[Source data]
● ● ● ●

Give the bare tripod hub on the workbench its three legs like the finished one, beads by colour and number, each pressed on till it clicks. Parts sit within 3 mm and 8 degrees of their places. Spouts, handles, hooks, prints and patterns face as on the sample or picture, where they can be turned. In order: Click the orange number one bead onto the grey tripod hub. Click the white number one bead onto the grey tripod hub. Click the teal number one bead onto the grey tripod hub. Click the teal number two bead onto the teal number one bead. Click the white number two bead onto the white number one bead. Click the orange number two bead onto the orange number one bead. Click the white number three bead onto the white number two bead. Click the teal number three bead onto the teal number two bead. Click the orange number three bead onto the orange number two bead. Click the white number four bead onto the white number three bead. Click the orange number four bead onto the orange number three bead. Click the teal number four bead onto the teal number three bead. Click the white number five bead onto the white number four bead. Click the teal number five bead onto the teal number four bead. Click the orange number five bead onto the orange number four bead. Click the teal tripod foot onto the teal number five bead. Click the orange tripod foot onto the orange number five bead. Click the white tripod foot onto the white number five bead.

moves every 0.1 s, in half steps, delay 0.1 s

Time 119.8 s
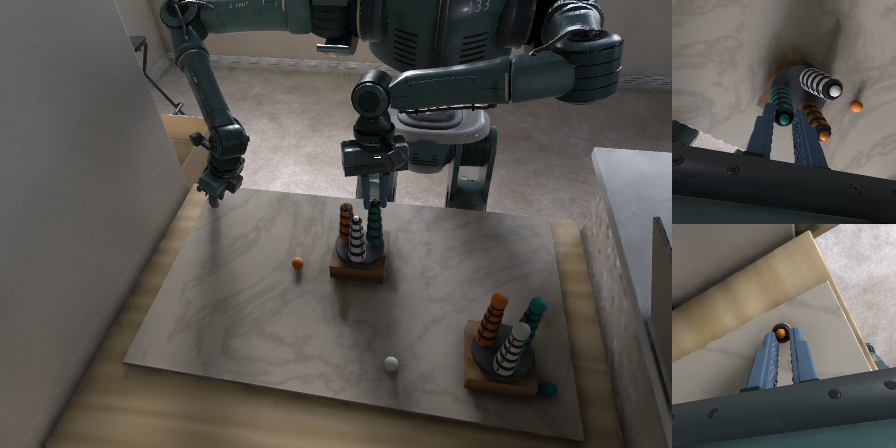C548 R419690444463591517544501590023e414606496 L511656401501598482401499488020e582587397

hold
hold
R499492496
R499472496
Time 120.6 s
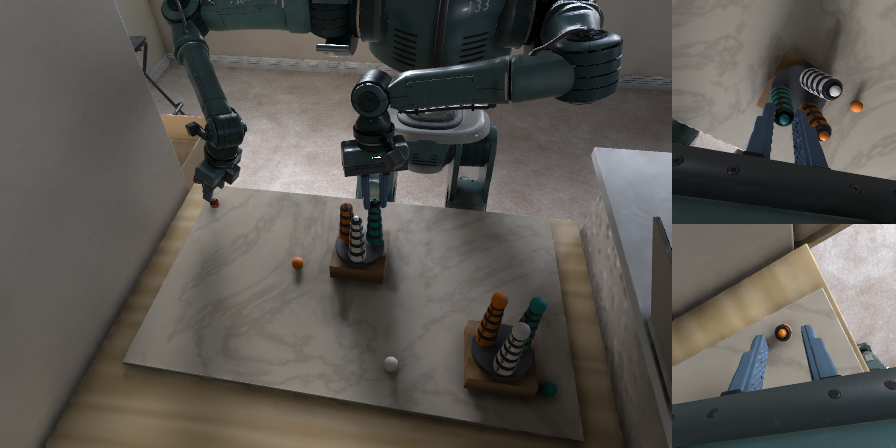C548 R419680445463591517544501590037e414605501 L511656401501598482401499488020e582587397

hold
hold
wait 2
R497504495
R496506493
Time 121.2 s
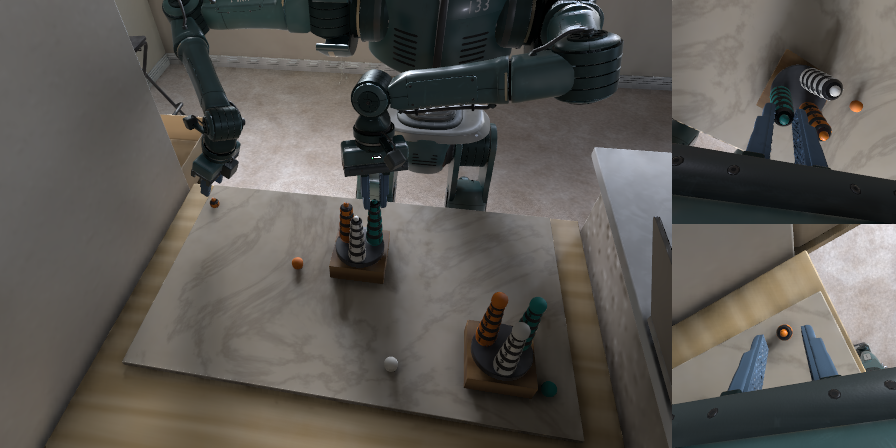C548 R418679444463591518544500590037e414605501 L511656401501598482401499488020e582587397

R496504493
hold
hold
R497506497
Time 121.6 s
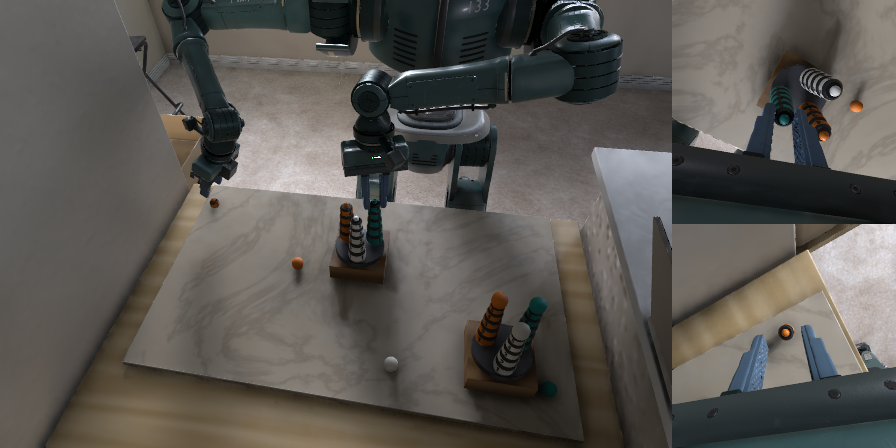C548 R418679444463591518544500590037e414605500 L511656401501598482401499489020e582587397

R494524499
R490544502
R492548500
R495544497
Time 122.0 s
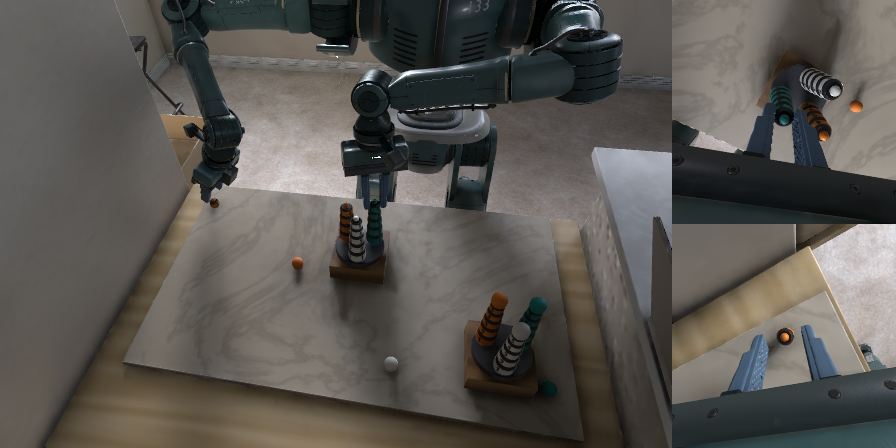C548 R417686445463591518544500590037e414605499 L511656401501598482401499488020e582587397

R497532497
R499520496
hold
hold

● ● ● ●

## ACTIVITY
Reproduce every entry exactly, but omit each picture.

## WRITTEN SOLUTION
Give the bare tripod hub on the workbench its three legs like the finished one, beads by colour and number, each pressed on till it clicks. Parts sit within 3 mm and 8 degrees of their places. Spouts, handles, hooks, prints and patterns face as on the sample or picture, where they can be turned. In order: Click the orange number one bead onto the grey tripod hub. Click the white number one bead onto the grey tripod hub. Click the teal number one bead onto the grey tripod hub. Click the teal number two bead onto the teal number one bead. Click the white number two bead onto the white number one bead. Click the orange number two bead onto the orange number one bead. Click the white number three bead onto the white number two bead. Click the teal number three bead onto the teal number two bead. Click the orange number three bead onto the orange number two bead. Click the white number four bead onto the white number three bead. Click the orange number four bead onto the orange number three bead. Click the teal number four bead onto the teal number three bead. Click the white number five bead onto the white number four bead. Click the teal number five bead onto the teal number four bead. Click the orange number five bead onto the orange number four bead. Click the teal tripod foot onto the teal number five bead. Click the orange tripod foot onto the orange number five bead. Click the white tripod foot onto the white number five bead.

moves every 0.1 s, in half steps, delay 0.1 s

Time 119.8 s
C548 R419690444463591517544501590023e414606496 L511656401501598482401499488020e582587397

hold
hold
R499492496
R499472496
Time 120.6 s
C548 R419680445463591517544501590037e414605501 L511656401501598482401499488020e582587397

hold
hold
wait 2
R497504495
R496506493
Time 121.2 s
C548 R418679444463591518544500590037e414605501 L511656401501598482401499488020e582587397

R496504493
hold
hold
R497506497
Time 121.6 s
C548 R418679444463591518544500590037e414605500 L511656401501598482401499489020e582587397

R494524499
R490544502
R492548500
R495544497
Time 122.0 s
C548 R417686445463591518544500590037e414605499 L511656401501598482401499488020e582587397

R497532497
R499520496
hold
hold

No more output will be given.